Fragalysis stores Targets against a Project (see below), which has an open_to_public record field. An administrator sets this field manually, as they have access to the Fragalysis database. Targets cannot be made public by users.

Authorisation (what can you do?)

Integrated into the built-in django filtering logic - the logic that determines what objects (Targets and related items) the user can see - is a query to the remote Diamond-managed ISPyB database.

Fragalysis records Targets (Target Experiments) against ISPyB Proposals and Visits held in ISPyB, and saves these in its own Project database record.

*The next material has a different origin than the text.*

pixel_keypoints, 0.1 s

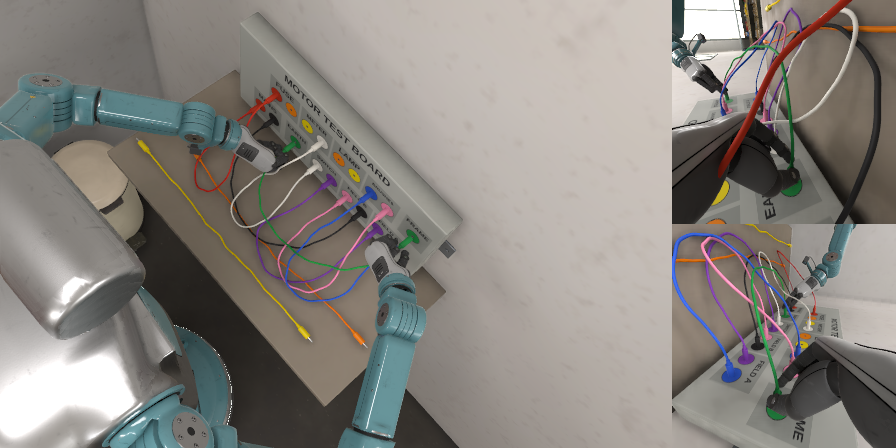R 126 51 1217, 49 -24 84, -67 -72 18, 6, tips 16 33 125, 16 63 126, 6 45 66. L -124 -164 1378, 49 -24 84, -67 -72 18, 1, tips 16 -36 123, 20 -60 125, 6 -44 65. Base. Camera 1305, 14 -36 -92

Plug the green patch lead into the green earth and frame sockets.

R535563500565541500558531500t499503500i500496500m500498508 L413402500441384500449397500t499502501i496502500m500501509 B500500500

As other Fragalysis objects also relate to Targets, and their Project records, Fragalysis is able to identify the Proposal and Visit that any object belongs to.

To obtain a user’s proposals and visits the filter uses a co-located service referred to as the Target Access Authenticator. This service takes a user identity and returns a set of Target Access Strings (TAS) for that user.

A TAS is essentially a summary reference to a record in the Diamond-managed ISPyB database, and consists of a concatenation of each record’s Proposal Code, Proposal Number, and Session Number - typically something like lb12345-20.

For performance reasons the Target Access Authenticator caches ISPyB query results for each user for a few minutes. It does this to avoid excessive repeated, and expensive ISPyB login sessions and queries. This is important because filtering queries made by Fragalysis are frequent and over a period of days or weeks might easily reach hundreds of thousands of queries.

Note

The design of the Target Access Authenticator can be found in the resource-code repository where it is maintained, in fragalysis-ispyb-target-access-authenticator.

Access to Kubernetes

Fragalysis is located in a Kubernetes cluster, where its database and Media directory are also located. Users cannot access the database or media directory directly - neither presents a public surface - i.e. cannot be accessed from outside the cluster.

Fragalysis is managed by a team of administrators, who do have access to the cluster.

The team is kept small but as they have access to the cluster they are able to access the django database and the media directory - primarily for debug and maintenance duties. Consequently, as the data is not encrypted at rest, administrators ae able to see all Fragalysis data.